Years of living through wars and political embroilment wherever he went in Europe; his dreams of joining a British voyage to the West Indies or the exploration to volcanoes Vesuvius via Italy, were crushed. It was in France when he met Bonpland, the French botanist, who was also curious to see the world and whom he finally went to South America with, after permission and passports from the Spanish King. From Humboldt and Bonpland's adventure across the Venezuelan Llanos and the Orinoco river emerged the idea of interconnected ecosystems and most importantly, the human-induced climate change due to deforestation as he studied how water drained from Lake Valencia. His meticulous measurement at every altitude and observation of every soil or rock types and species grew as he climbed the Chimborazo and comparison with everything he had seen in Europe led to the realization of how Nature was an interconnected web of life, with systems that each exerts forces and adapting to them collectively, Naturgemälde. Humboldt was the most famous scientist of his age and many species and science phenomena were named after him.
Humboldt's view of Nature and way of feeling and experiencing it continue to inspire the world; The running of agriculture and politics and their effect on the environment, and revolution. With the copy of Humboldt's Personal Narrative, there present an opportunity for scientists around the world to privately converse with Humboldt and received the courage for their work in nature exploration.
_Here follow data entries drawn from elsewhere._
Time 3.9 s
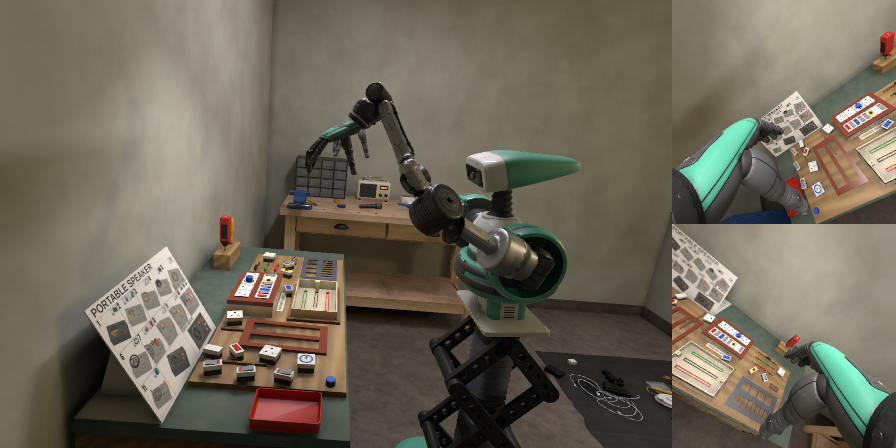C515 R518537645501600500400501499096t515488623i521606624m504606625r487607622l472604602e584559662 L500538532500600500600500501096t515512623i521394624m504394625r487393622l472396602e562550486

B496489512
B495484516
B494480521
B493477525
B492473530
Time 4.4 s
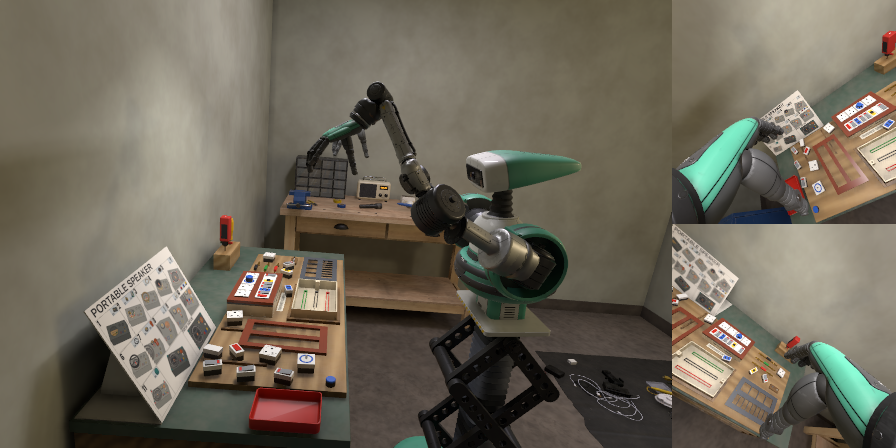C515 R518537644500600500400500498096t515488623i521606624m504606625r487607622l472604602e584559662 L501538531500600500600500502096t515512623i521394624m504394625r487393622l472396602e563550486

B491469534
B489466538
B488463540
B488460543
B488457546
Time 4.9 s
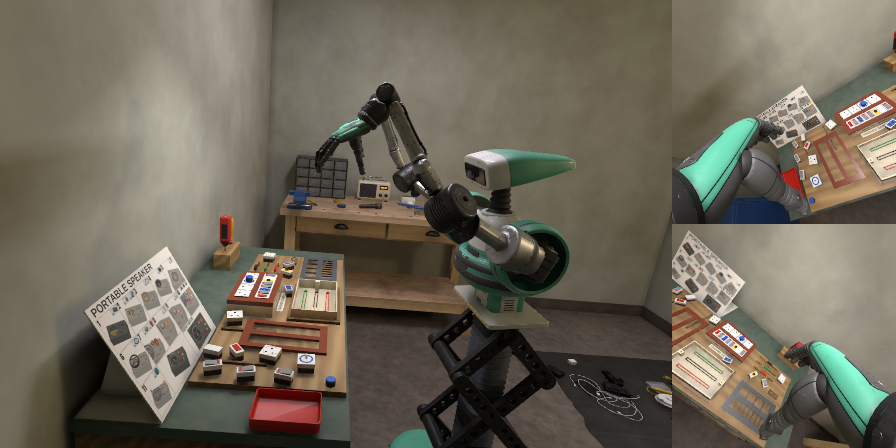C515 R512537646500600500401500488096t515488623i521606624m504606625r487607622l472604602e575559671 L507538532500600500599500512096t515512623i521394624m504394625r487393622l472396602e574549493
Like how Darwin formulated the theory of evolution through his observation of finches in Galapagos; how Haeckel pursued marine organisms and studied the evolving structure and shape that later provided the basis of phylogeny, the relationship between different groups of organism based on their evolution history. Behind their work there was Humboldt's voice and view.
Humboldt taught me the importance of careful observation and writing things down in a great detail whatever science we witness, because that is the only way science gets recorded and explained and understood.
Favorite part of the book, The Invention of Nature Alexander von Humboldt
So, do you enjoy reading popular science books? What is your favorite one? If you are very much into science or have a role in science, do you feel like you have a story to tell?
Science has been guiding our life much more than we realize. It is not impossible that understanding science through stories can make us cook better, care for the sick better, explain things to kids better, or perform magic better!